The itch from which I have suffered for months (or, but with interruptions, for years) has recently become unbearable and, for the last few nights, has almost completely kept me from sleeping.

Besides, nothing appears on the outside; immediately under the skin, it is like a poison that wants to come out; an injection of extract of bedbugs.  Can it get more intense?  It doesn’t seem so.  But it can enlarge, spread to the whole body . . .

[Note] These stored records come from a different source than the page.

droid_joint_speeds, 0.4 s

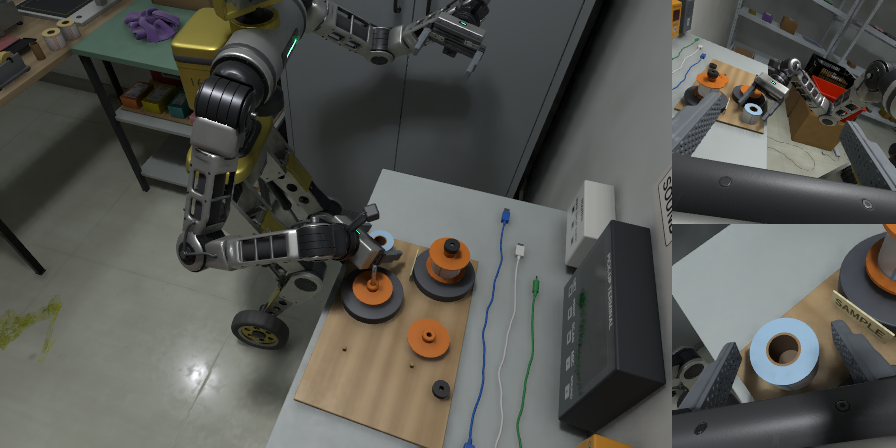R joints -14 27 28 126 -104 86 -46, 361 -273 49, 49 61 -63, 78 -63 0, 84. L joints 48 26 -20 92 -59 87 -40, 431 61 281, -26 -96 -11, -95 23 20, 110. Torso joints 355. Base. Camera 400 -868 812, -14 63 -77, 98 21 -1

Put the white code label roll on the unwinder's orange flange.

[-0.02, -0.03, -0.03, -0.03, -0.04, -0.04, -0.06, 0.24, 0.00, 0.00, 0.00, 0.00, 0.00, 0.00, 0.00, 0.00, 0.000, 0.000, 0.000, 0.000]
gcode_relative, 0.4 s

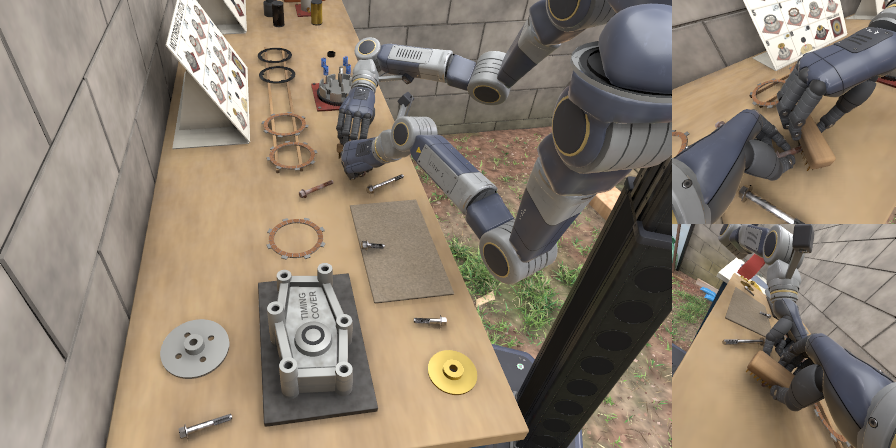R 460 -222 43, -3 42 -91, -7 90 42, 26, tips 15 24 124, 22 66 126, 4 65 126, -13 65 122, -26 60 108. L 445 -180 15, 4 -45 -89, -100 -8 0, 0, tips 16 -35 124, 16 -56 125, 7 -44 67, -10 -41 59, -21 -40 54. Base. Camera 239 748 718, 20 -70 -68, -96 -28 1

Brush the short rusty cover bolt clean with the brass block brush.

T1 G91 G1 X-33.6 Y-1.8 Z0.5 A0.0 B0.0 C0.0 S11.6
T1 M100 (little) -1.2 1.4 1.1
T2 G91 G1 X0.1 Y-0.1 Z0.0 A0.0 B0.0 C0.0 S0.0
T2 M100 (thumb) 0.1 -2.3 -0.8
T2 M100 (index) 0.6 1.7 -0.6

I think of Job looking for a piece of glass with which to scratch himself, and of Flaubert, whose correspondence, in the last part of his life, speaks of similar itchings.  I tell myself that each of us has his sufferings, and that it would be most unwise to long to change them; but I believe that a real pain would take less of my attention and would after all be more bearable.  And, in the scale of sufferings, a real pain is something nobler, more august; the itch is a mean, unconfessable, ridiculous malady; one can pity someone who is suffering; someone who wants to scratch himself makes one laugh.      André Gide, March 19, 1931

This is weird.  Yesterday I wrote about Flaubert, and today I find out that he and Gide (to say nothing of Job) had the same inexplicable itching – literally, I take it – that I’ve been having lately.  I told Kaye we must have bedbugs or something, but she’s not itching.  Well, it’s not that bad.  And I’m happy to find myself in such company, I think.  I notice that Flaubert had epilepsy, if Wikipedia is trustworthy.  It may as well be, as it’s what people get their information from these days.  Gide seems to have been a married homosexual.  Job may not have existed.  I’m beginning to see what my problem is . . . I guess I'll take an antihistamine.

Is it too prurient that I looked up these guys to see what I'm going to die of?